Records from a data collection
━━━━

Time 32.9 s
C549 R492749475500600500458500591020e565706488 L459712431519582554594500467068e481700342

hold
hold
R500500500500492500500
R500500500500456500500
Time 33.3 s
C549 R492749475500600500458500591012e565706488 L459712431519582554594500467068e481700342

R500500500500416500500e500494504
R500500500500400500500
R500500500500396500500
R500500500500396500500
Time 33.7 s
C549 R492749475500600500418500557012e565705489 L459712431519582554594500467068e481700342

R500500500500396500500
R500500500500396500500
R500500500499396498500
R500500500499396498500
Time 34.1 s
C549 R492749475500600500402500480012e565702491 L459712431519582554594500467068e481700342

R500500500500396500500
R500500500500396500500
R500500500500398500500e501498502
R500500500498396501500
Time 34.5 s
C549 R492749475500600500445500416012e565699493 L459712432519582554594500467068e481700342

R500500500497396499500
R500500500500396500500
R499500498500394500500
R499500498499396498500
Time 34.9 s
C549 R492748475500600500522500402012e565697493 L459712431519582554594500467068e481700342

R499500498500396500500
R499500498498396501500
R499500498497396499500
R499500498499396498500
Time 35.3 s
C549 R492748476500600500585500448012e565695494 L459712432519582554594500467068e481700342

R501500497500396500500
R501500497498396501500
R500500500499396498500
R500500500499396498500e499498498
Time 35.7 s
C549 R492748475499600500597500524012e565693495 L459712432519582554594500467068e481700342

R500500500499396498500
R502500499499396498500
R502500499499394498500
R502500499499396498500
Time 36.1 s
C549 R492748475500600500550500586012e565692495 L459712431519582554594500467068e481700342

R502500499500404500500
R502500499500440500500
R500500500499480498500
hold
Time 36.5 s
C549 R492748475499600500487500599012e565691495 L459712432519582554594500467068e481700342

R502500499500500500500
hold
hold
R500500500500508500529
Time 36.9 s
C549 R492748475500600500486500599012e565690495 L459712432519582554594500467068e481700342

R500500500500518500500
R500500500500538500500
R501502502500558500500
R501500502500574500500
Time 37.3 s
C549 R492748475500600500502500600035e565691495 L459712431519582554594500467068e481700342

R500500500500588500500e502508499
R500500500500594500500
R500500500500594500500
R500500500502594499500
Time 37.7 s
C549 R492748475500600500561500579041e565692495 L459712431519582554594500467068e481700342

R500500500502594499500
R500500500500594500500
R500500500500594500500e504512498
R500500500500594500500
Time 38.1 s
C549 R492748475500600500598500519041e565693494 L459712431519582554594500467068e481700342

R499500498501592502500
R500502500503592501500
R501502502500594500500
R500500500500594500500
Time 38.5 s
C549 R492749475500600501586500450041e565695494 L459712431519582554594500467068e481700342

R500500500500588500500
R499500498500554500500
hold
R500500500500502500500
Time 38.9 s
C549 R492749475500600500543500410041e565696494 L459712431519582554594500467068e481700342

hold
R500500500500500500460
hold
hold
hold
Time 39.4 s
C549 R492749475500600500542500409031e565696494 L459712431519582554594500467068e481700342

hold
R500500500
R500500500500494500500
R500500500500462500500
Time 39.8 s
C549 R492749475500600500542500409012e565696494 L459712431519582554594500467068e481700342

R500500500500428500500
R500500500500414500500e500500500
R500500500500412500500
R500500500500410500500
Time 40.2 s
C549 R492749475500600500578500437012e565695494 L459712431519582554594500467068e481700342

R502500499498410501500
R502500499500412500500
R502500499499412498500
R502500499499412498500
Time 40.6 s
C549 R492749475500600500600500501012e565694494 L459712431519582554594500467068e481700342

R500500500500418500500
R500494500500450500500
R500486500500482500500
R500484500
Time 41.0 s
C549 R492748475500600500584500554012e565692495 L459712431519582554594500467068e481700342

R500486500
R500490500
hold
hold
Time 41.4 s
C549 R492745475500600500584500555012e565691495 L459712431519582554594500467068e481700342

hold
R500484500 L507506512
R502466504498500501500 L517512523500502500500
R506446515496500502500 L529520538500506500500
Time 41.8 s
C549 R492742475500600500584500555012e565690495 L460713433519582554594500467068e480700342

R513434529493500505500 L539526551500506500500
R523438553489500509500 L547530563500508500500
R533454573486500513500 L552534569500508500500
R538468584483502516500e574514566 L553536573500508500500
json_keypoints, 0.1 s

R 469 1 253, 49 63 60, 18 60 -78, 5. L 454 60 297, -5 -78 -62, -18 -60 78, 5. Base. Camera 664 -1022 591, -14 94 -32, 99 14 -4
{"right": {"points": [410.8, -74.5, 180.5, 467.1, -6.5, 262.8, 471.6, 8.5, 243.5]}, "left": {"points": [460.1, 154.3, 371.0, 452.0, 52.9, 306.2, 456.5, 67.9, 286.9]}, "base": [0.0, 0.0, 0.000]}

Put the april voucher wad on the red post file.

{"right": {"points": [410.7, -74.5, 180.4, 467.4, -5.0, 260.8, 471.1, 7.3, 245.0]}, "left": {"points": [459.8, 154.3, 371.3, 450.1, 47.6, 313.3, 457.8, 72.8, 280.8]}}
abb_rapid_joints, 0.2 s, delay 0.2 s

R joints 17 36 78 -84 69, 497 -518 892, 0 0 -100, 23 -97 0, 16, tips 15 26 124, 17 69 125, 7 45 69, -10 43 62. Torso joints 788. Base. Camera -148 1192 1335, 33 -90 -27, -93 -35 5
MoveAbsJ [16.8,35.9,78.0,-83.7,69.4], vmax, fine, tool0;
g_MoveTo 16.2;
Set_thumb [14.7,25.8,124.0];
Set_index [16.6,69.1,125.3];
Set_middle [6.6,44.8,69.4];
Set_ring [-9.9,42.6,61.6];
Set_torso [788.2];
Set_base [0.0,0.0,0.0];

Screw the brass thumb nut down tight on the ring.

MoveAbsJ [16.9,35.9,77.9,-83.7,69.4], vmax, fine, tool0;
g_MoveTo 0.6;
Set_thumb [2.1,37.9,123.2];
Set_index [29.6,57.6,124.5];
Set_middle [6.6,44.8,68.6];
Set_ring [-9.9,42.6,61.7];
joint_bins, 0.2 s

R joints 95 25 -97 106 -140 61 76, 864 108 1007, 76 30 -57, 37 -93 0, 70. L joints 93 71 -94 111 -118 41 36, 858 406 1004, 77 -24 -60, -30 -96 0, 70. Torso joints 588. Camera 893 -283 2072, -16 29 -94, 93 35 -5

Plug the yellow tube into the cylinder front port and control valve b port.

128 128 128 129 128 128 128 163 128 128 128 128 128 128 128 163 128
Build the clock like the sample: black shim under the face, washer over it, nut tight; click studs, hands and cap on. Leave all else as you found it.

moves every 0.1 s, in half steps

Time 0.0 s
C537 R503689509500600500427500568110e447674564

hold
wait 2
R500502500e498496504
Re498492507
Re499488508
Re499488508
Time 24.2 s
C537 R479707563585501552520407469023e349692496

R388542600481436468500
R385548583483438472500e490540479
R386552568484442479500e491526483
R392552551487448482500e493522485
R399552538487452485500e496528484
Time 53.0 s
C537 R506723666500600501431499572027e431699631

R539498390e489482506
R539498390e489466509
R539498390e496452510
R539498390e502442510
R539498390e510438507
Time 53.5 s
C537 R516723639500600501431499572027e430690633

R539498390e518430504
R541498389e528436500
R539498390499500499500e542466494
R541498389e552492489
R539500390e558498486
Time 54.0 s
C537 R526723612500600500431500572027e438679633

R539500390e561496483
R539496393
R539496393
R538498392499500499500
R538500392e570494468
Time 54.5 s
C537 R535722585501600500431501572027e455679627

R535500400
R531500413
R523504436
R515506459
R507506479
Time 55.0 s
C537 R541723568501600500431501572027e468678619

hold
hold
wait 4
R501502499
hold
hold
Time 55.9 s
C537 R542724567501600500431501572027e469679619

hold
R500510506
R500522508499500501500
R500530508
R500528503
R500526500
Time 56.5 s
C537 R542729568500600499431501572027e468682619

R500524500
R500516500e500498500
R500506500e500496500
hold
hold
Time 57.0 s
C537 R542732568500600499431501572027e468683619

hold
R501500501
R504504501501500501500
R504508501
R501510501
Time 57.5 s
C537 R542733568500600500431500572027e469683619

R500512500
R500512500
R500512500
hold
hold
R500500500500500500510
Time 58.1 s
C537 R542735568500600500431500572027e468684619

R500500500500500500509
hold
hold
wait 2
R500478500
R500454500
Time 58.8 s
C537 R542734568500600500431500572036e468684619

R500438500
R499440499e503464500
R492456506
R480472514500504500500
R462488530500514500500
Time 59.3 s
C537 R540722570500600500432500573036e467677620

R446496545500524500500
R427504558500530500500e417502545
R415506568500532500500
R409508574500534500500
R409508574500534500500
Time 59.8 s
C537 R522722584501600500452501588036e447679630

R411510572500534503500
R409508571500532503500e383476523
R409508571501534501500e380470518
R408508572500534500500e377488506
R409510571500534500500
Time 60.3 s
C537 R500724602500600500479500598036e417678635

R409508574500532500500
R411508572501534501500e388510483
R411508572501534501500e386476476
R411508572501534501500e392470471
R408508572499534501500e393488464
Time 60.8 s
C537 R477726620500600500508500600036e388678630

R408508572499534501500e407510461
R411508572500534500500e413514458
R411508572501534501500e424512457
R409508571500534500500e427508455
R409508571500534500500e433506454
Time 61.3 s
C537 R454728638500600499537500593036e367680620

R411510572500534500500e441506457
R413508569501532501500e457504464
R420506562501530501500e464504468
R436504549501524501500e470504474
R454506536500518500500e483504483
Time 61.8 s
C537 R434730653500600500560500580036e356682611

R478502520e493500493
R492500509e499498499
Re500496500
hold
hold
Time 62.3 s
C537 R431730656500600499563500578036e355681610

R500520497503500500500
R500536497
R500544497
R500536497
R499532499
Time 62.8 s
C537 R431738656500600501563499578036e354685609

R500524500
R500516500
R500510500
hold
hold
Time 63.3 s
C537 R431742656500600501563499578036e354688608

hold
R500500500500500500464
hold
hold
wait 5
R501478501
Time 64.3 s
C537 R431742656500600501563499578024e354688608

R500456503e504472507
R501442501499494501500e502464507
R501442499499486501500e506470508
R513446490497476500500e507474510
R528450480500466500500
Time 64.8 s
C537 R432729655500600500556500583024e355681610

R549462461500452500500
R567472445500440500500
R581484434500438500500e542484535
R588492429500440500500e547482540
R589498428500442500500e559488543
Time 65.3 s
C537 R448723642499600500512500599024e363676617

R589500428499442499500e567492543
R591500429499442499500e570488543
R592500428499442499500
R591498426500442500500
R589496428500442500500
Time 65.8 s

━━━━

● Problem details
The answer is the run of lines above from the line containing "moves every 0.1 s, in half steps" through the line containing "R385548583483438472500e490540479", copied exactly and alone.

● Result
moves every 0.1 s, in half steps

Time 0.0 s
C537 R503689509500600500427500568110e447674564

hold
wait 2
R500502500e498496504
Re498492507
Re499488508
Re499488508
Time 24.2 s
C537 R479707563585501552520407469023e349692496

R388542600481436468500
R385548583483438472500e490540479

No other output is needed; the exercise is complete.